While powered nail guns clearly provide significant advantages in terms of efficiency and versatility, the nail guns are not without their shortcomings. A major problem area concerns the inaccuracy and inconsistency of nail placement and orientation.
In order for nail guns to realize their maximum potential as effective and useful tools, they must be both accurate and consistent in their placement and orientation of nails. Nail guns that shoot nails inaccurately and/or inconsistently are a source of frustration at best, resulting in re-work and wasted production time. At worst, inaccurate and/or inconsistent nail guns can cause serious injury to the operator or to others near the work area; the high magnitude of the driving forces utilized by typical nail guns makes the problems of inaccuracy and inconsistency particularly dangerous.
The problems of inaccuracy and inconsistency in the placement and orientation of nails can manifest themselves in all types of nail guns and with all types of fasteners. However, these problems become especially acute when the nail gun is shooting relatively shorter nails, such as the nails typically used to secure metal joist hangers, ties, and straps; generally, these types of nails are approximately 1¼″ to 2½″ in length.
A major cause of inaccuracy/inconsistency problems relates to the channel defined by the nose of the nail gun. The nose of the gun defines a generally U-shaped channel, inside the nail gun, through which the nails travel; typically, this channel is somewhat larger in diameter than the driven fasteners. As a result of the dimensional differences between the nails and the channel through which they travel, the nails have some freedom to move about inside the channel and thus are prone to tilt back and forth slightly or “tumble” as they are pushed down the channel. Generally, relatively shorter nails are more susceptible to tumbling than are relatively longer nails. Because the typical nail gun has no means to prevent the fasteners from tumbling, the nails tend to exit the nail gun in random orientations. Thus, the nail gun operator can never be completely assured that a particular nail will come out straight, or that the nail will enter the work piece at the point that the operator intended.
As noted earlier, inaccurate and inconsistent nail placement and orientation is, at best, problematic. However, when the operator is using the nail gun to drive nails through holes pre-drilled in metal items such as joist hangers and straps, inaccuracy and inconsistency present serious safety hazards. Specifically, the random placement and orientation of the nails that is typical of many nail guns, coupled with the high energy of typical nail gun drive mechanisms, causes some nails to miss the pre-drilled hole entirely, strike the metal, and ricochet dangerously away.
The dangers presented by inaccurate and inconsistent nail placement and orientation have not gone unrecognized in the field. Efforts have been made to resolve, or at least minimize, the possible effects of inaccurate and inconsistent nail driving when attaching metal members. However, as indicated in the following discussion, these prior efforts fail to completely and effectively resolve the problems.

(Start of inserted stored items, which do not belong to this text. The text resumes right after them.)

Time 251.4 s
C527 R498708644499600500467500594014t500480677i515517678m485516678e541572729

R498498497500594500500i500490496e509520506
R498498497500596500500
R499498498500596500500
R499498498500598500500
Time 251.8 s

At least one attempt to resolve the problem of inaccurate and inconsistent nail orientation and placement has placed the primary focus not on the nail gun itself, but rather on the material through which the nail is being driven. In particular, the material, typically sheet metal of some kind, is embossed in such a way that the embossment forms a funnel-shaped indentation centered about each of the holes pre-drilled in the sheet metal. The purpose of the funnel is to guide errant nails towards the hole as the nails exit the nail gun.

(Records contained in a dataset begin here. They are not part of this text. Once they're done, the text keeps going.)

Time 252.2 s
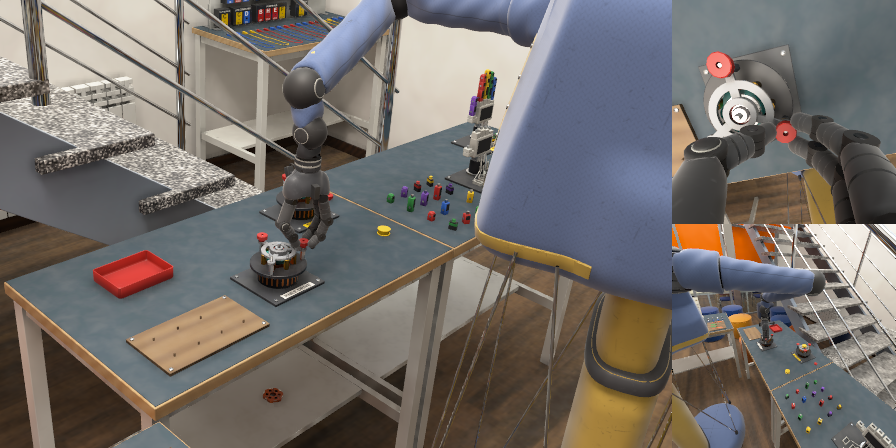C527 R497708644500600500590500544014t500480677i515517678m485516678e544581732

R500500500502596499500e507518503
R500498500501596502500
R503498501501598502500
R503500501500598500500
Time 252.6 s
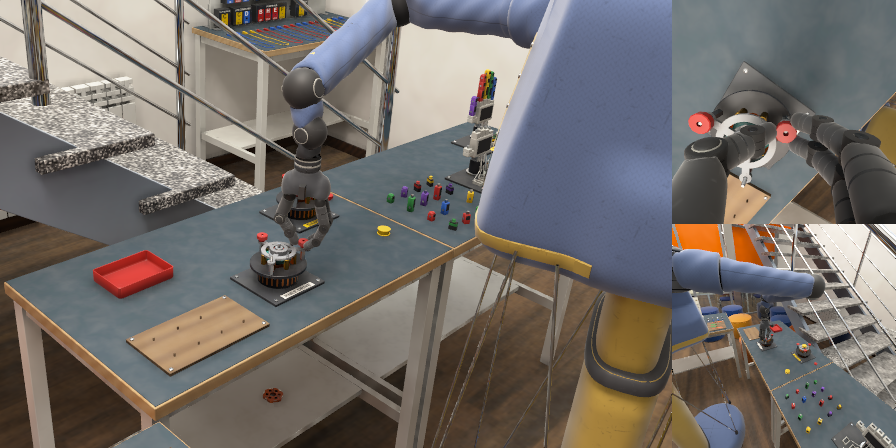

The embossed funnel approach is somewhat problematic however. First, it fails to correct the fundamental cause of the inaccuracy and inconsistency problems; that is, the tendency of the nails to tumble as they are being driven. Rather than preventing the tumbling problem, the funnel approach is focused at correcting the effects of tumbling after the tumbling has already occurred. More importantly however, this approach is disadvantageous because of the increased tooling and production costs involved with embossing the metal through which the nail is fastened. Finally, embossed metal fittings are essential to the success of this method; clearly, if the user does not have access to embossed metal fittings or if the fittings are unavailable for any reason, the problems of inaccurate and inconsistent nail placement will persist.

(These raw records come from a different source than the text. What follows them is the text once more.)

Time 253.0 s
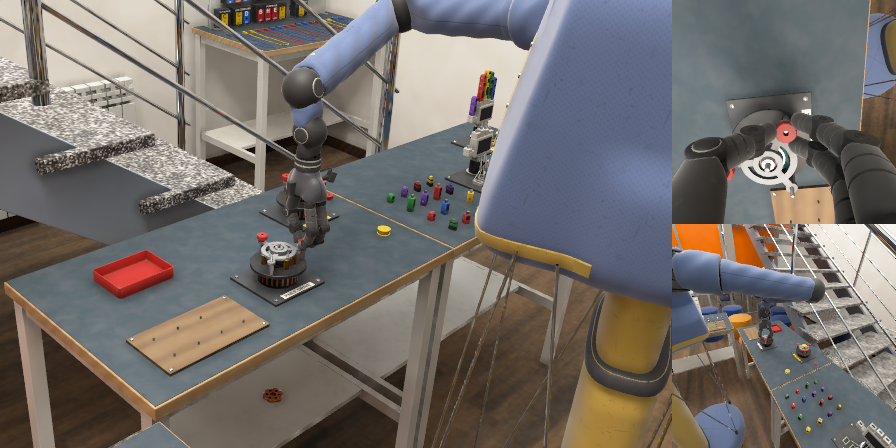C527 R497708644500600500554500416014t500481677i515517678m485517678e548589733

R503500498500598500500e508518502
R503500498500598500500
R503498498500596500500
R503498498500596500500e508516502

Another of the other attempts at resolving the inaccuracy and inconsistency problems in nail placement and orientation focuses on the nail gun itself. In this case, a specialized nail gun has been developed which allows the tip of the nail to be extended partially from the gun prior to driving. In this way, the user can place the tip of the nail in the hole, and then pull the trigger of the gun to drive the nail. This has proven to be a limited solution however.
The major shortcoming of this approach is that because the “protruding tip” nail gun is specially adapted for the particular purpose of driving nails in metal items, it is not suitable for other applications, such as framing. Thus, a contractor would be required to incur the additional, and substantial, expense of purchasing an extra nail gun for the sole purpose of attaching metal members such as joist hangers.
In view of the aforementioned problems with driving nails in metal members, what is needed is an improved nail gun that will provide both consistent and accurate nail placement and orientation, without requiring special modification of the work piece. Specifically, the nail gun should have a guide mechanism that would prevent the nails from tumbling as they are driven from the nail gun. Further, the guide mechanism should be readily adaptable and field mountable to a variety of conventional nail guns, so as to preclude the need for purchase of a specialized gun. Finally, the guide mechanism should have a pilot or the like to provide the operator with assurance that the gun is properly lined up with respect to the hole in the work piece.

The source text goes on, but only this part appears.